When an MN stays in a link, it listens to L2 neighbor advertisement
messages, named MOB_NBR-ADV, from its serving BS. A BS broadcasts
them periodically to identify the network and announces the
characteristics of neighbor BSs. Once receiving this, the mobile
node decodes this message to find out information about the
parameters of neighbors for its future handover. With the provided
information in MOB_NBR-ADV, the MN may minimize the handover latency
by decoding the channel number of neighbors and reducing the scanning
time, or may select the target BS tailored for its taste.
In 802.16e, the handover procedure is conceptually divided into two
steps: ``handover preparation'' and ``handover execution'' [8]. The
handover preparation begins with a decision by MN or BS. During the
handover preparation, neighbors are compared by the metrics such as
signal strength or QoS parameters and the target BS is selected among
them. If necessary, the MN may try to associate (initial ranging)

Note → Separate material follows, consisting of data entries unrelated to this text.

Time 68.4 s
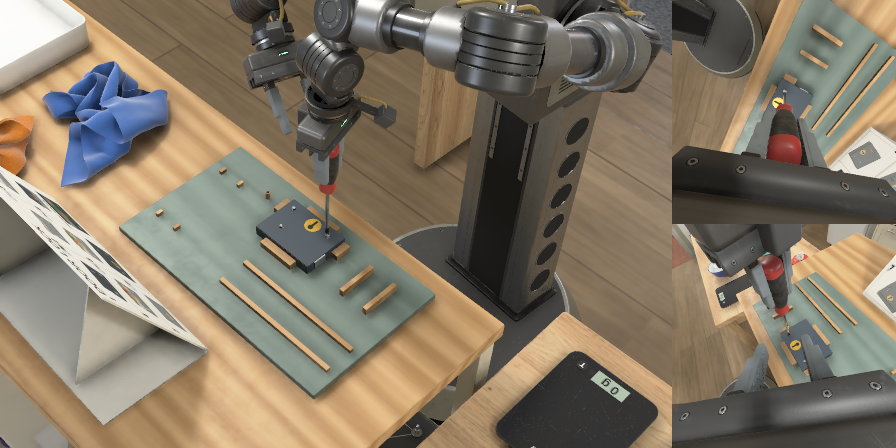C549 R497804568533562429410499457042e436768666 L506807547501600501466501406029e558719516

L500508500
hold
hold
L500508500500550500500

with candidate BSs to expedite a potential future handover. Once the
MN decides handover, it may notify its intent by sending MOB_MSHO-REQ
message to the serving BS (s-BS). The serving BS then replies with
MOB_BSHO-RSP containing the recommended BSs to the MN after
negotiating with candidates. When the target is decided, the BS may
confirm the handover to target BS (t-BS) over backbone. The BS also
can trigger handover with MOB_BSHO-REQ message.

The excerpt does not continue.